One word sums up the reaction across Oregon to the news that funding for the timber counties was dropped from a federal spending bill: frustration.
“I’m very disappointed,” House Republican Leader Mike McLane, R-Powell Butte, said. “It seems quite disingenuous that the federal government, which is an absentee landlord, would add insult to injury by denying us the income our counties depend on.”
Since its passage in 2000, the Secure Rural Schools Act has compensated Oregon’s timber dependent counties for environmental regulations that severely restrict logging on federal forestlands. However, support appears to have dwindled. The payments given to rural counties have dwindled, and Congress has repeatedly struggled to renew the program.

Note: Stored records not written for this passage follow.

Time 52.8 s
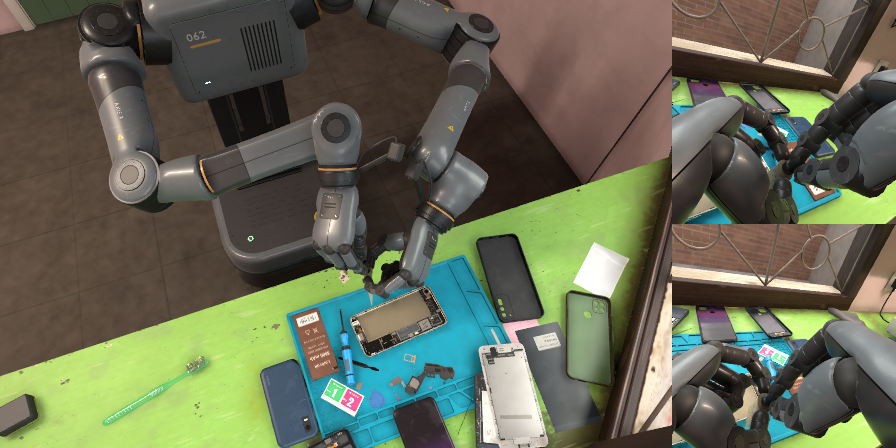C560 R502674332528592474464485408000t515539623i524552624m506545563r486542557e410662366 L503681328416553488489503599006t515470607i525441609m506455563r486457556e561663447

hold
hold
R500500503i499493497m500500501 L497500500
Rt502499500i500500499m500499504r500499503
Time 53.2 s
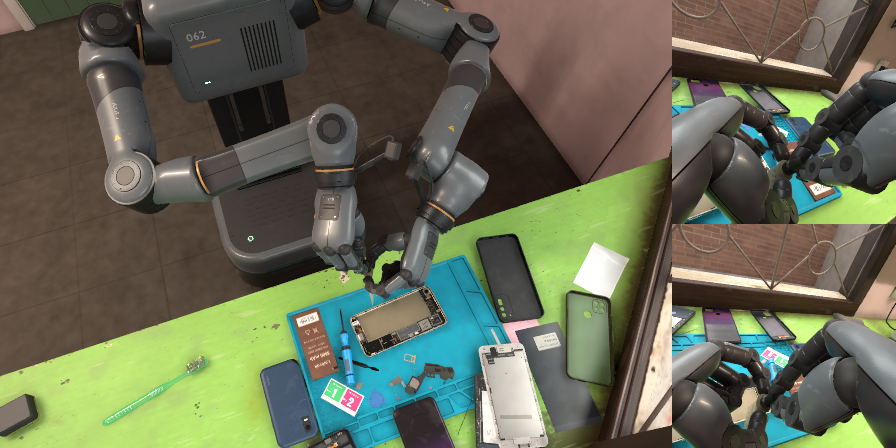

“For many counties it’s devastating, understandably, because it makes up a significant part of their general fund budget,” said Doug Robertson, a former Douglas County Commissioner and spokesman for the Association of O&C Counties. “It’s a critical issue for us.”
In Josephine County, the situation is far more dire. “We may have to shut our jail down in July,” Sen. Herman Baertschiger, R-Grants Pass, said. “We are a natural resource community, and our ability to have an economy based on that has been curtailed based on bad policy.” About 78 percent of Josephine County is forestland, and about 70 percent of those forests are federally owned, Baertschiger said. Stumpage fees, which are the price timber companies paid for trees, used to cover the costs for many of Josephine County’s public services.